Fatwood does not burn black smoke.
What trees have the best fatwood?
Pine trees, especially the southern pine variety, are known to have the highest quality fatwood due to their abundant resin content. The base of the tree is the prime location for finding the best fatwood, as it is where the tree stores the highest concentration of resin.
Is fatwood only in pine trees?
Fatwood is not only found in pine trees, but it is most commonly obtained from them. However, it is also possible to extract fatwood from resinous spruce or conifer trees, as well as certain types of cedar.
Does fatwood rot?
Fatwood does not rot and is a resin-rich wood that can be found in pine trees. It is highly flammable, waterproof, and has an indefinite shelf-life, making it the best natural fire starter available.
Why is fatwood so flammable?
Fatwood is highly flammable due to the presence of terpene, the primary component of turpentine. This flammable resin allows fatwood shavings to easily ignite with just a spark, even when they are wet. Therefore, if you find yourself without a lighter, there is no need to worry as fatwood shavings serve as excellent tinder for any fire-starting purpose.
Does fatwood create creosote?
Fatwood can cause excessive creosote deposits if burned in bulk, although it is known to be a great firestarter. It is important to keep your flue gases up to temperature to ensure clean burning, even though softwood generally has a lower BTU content compared to hardwood.
Do all evergreens have fatwood?
All evergreens do not have fatwood, but fatwood is a type of wood saturated with sap or resin that is highly effective for starting fires. While it is primarily found in pine trees, it can also be found in certain other types of evergreens.
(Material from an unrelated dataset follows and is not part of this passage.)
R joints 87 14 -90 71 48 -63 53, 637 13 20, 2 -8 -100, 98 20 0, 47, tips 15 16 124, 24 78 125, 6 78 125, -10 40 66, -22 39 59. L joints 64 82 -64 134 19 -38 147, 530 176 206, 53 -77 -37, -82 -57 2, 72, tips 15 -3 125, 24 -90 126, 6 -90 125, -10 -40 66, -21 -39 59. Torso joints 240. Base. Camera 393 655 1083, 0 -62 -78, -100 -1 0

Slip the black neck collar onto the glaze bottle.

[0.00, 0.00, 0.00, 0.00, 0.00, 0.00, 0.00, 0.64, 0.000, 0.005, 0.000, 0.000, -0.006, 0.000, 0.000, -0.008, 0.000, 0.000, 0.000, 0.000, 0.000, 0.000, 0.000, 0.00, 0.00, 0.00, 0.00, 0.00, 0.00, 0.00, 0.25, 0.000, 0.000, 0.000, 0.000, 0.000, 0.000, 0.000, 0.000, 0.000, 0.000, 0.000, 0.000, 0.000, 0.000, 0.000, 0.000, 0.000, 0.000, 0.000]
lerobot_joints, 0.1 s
Is fatwood safe for indoor fireplaces?
Fatwood is safe for indoor fireplaces as it is both clean and has an indefinite shelf-life. It can be used to easily and safely start your indoor fireplace or backyard grill, even in wet conditions. So, there is no need to rely on kerosene-soaked products, smelly fluids, or sawdust composites like the other guys do.
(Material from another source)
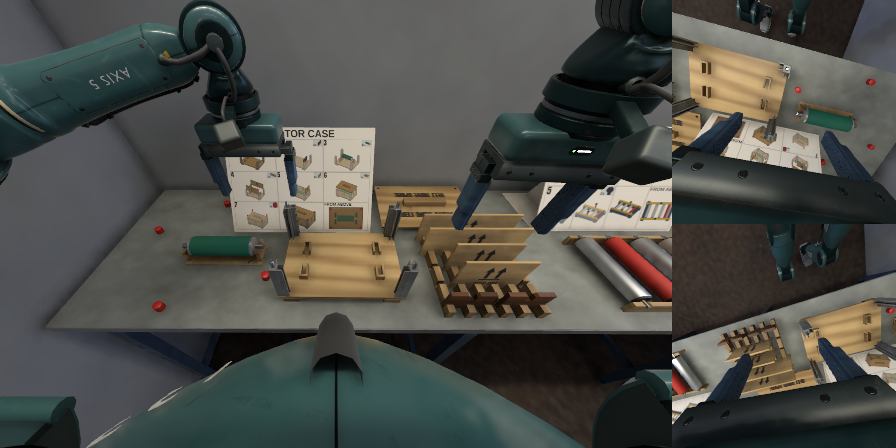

How much fatwood does it take to start a fire?
It takes 2-3 sticks of fatwood to start a fire. We hand chop pine stumps from downed or damaged trees into fire starter sticks. These sticks are highly effective in quickly and easily igniting your fires. To start a fire, simply place 2-3 sticks of fatwood in the center of your kindling, light one of the sticks, and witness the fire ignite right before your eyes.
Can you burn fresh wood in a wood stove?
Burning fresh wood in a wood stove can pose significant dangers. When unseasoned wood is burned, the water vapor mixes with other gases and particles and rises up the chimney. If the chimney is not kept warm, this combination of elements can lead to the formation of a creosote substance, which eventually hardens and turns into tar in the chimney.
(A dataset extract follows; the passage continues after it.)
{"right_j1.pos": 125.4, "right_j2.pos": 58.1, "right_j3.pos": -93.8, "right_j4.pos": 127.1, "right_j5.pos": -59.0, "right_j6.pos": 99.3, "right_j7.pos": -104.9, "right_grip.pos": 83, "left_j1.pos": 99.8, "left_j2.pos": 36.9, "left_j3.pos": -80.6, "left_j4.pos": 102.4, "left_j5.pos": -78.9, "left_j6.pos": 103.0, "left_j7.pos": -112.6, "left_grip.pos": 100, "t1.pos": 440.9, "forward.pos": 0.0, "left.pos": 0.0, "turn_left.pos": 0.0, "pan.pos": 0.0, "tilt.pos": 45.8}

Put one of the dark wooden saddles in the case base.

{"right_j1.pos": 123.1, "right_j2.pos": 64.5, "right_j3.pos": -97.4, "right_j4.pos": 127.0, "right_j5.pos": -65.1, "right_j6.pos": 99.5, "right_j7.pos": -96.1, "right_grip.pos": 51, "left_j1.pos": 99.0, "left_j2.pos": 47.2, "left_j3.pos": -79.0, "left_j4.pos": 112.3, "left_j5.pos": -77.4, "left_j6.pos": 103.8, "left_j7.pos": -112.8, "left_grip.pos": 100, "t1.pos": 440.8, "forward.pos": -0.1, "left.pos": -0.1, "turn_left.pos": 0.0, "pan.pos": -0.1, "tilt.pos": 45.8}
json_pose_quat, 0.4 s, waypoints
How long does it take for fatwood to form?
Fatwood takes approximately 2-3 years to form as the tree’s sap transforms from a viscous liquid, containing terpene, into a sticky resin. This transformation occurs as the sap travels through the heartwood, knots, and root system of a dying, cut, or fallen tree. Once this process is complete, fatwood is the resulting product.
What is fatwood made out of?
Fatwood is made from the wood of old pine stumps that were left as waste after logging. These stumps are split to extract the resin-rich pine trees, which naturally concentrate the resin or sap over time. This process results in an all-natural, 100% organic, and chemical-free fire starter.
How long does it take to make fatwood?
It takes about 2-3 years for fatwood to be made as the tree’s sap transforms from a viscous liquid, containing terpene, into a sticky resin as it moves through the heartwood, knots, and root system of the dying, cut, or fallen tree. Once this process is finished, fatwood is produced.
What is the most flammable firewood?
The most flammable firewood is typically softwoods like cedar, Douglas fir, and pine trees. However, it is important to note that this is not always the case, as the flammability can vary. Softwoods are named as such due to their lower density, making them more prone to catching fire.